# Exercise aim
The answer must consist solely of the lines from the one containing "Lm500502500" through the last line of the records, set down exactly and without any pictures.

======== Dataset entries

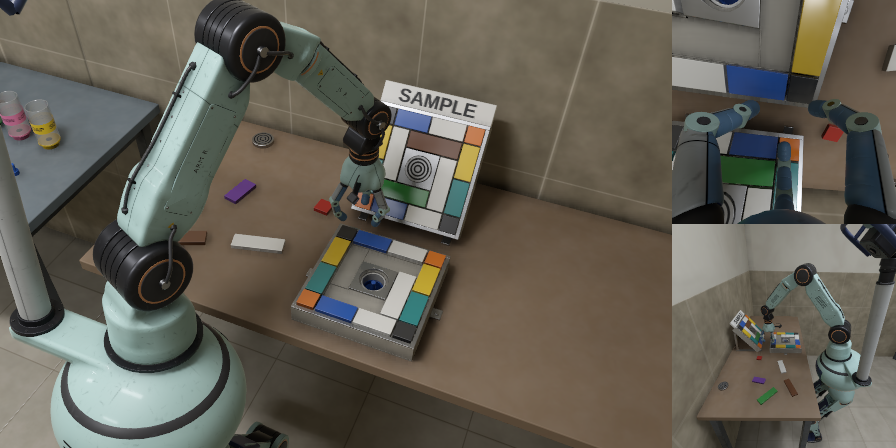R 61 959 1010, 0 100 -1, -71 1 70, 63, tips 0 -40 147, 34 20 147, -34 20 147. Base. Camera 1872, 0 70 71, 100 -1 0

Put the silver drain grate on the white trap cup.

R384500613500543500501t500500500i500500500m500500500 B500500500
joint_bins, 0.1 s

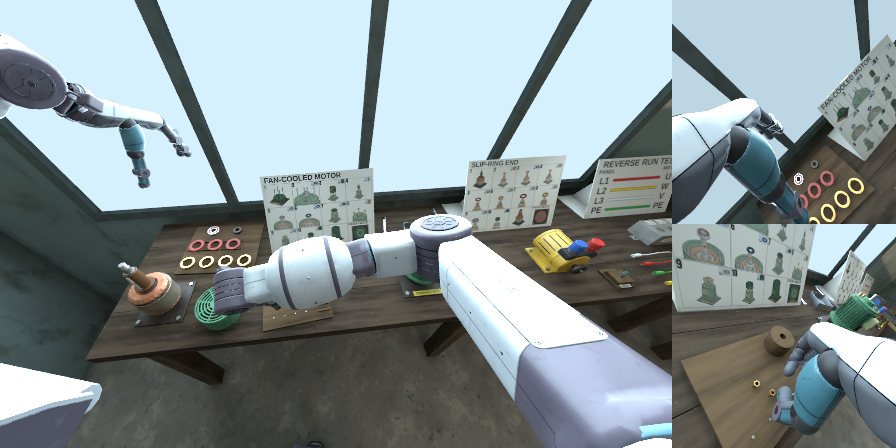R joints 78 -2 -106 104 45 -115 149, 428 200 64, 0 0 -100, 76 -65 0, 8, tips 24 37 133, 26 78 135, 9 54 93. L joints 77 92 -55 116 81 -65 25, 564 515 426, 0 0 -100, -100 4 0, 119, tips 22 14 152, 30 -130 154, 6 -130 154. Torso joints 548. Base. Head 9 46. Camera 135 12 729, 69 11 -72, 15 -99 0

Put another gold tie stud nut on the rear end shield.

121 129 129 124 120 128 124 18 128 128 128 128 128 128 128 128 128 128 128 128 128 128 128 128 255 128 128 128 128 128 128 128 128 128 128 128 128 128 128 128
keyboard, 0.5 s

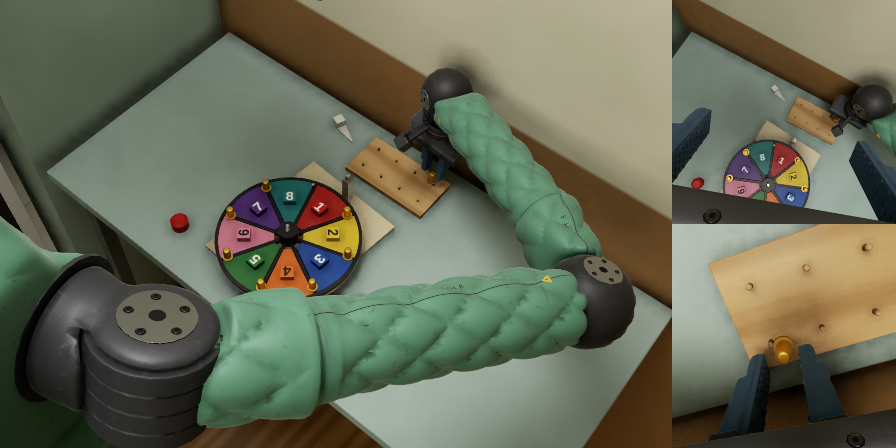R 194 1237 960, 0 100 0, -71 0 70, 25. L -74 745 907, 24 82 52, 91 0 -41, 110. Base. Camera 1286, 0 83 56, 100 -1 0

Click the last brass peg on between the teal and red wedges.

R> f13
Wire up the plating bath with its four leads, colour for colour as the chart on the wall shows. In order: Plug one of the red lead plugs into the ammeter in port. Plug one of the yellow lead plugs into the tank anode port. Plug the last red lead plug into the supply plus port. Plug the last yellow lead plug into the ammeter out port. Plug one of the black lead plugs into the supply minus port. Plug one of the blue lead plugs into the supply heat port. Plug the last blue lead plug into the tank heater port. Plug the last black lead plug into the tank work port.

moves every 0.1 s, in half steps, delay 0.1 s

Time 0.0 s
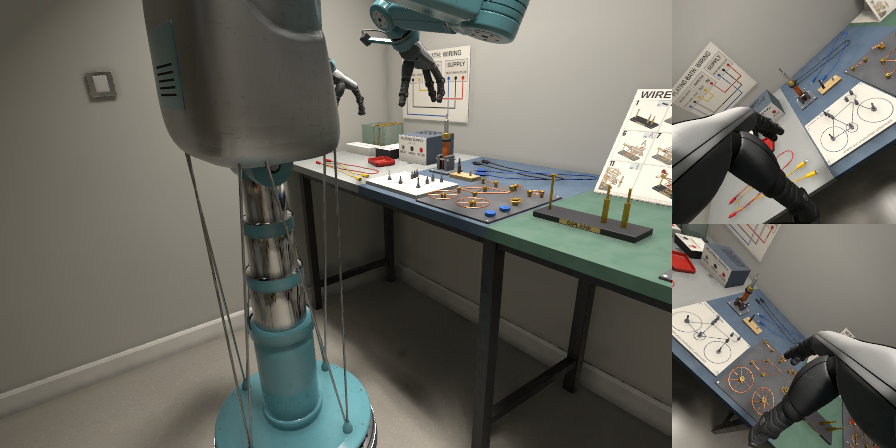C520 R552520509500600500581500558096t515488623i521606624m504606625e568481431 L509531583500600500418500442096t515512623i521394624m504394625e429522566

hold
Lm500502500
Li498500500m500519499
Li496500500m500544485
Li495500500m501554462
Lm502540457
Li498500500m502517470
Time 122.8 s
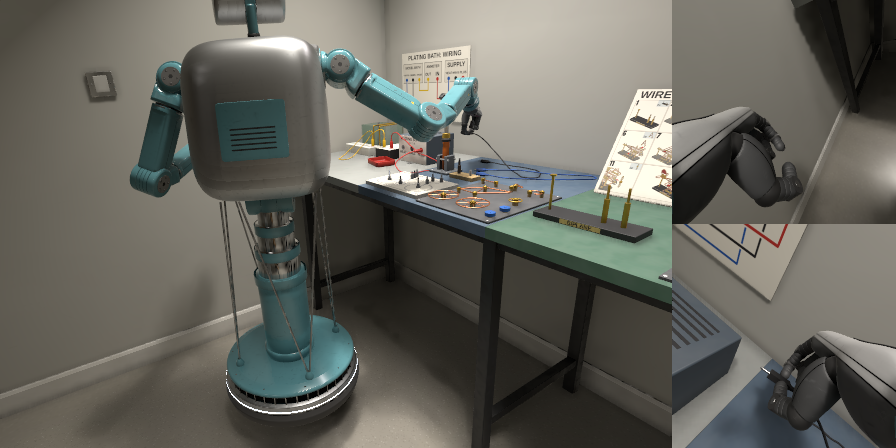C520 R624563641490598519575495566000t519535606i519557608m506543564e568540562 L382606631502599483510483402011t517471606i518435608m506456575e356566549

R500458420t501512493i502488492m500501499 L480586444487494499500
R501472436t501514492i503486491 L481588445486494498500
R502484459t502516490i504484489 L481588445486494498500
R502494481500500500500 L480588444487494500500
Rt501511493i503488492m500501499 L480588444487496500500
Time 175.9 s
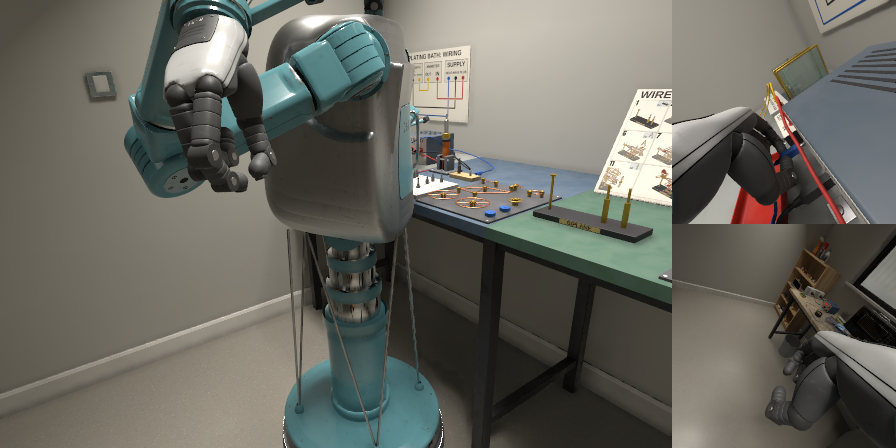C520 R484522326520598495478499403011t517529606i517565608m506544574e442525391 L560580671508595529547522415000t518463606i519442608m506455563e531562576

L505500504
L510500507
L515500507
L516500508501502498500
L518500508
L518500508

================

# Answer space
Lm500502500
Li498500500m500519499
Li496500500m500544485
Li495500500m501554462
Lm502540457
Li498500500m502517470
Time 122.8 s
C520 R624563641490598519575495566000t519535606i519557608m506543564e568540562 L382606631502599483510483402011t517471606i518435608m506456575e356566549

R500458420t501512493i502488492m500501499 L480586444487494499500
R501472436t501514492i503486491 L481588445486494498500
R502484459t502516490i504484489 L481588445486494498500
R502494481500500500500 L480588444487494500500
Rt501511493i503488492m500501499 L480588444487496500500
Time 175.9 s
C520 R484522326520598495478499403011t517529606i517565608m506544574e442525391 L560580671508595529547522415000t518463606i519442608m506455563e531562576

L505500504
L510500507
L515500507
L516500508501502498500
L518500508
L518500508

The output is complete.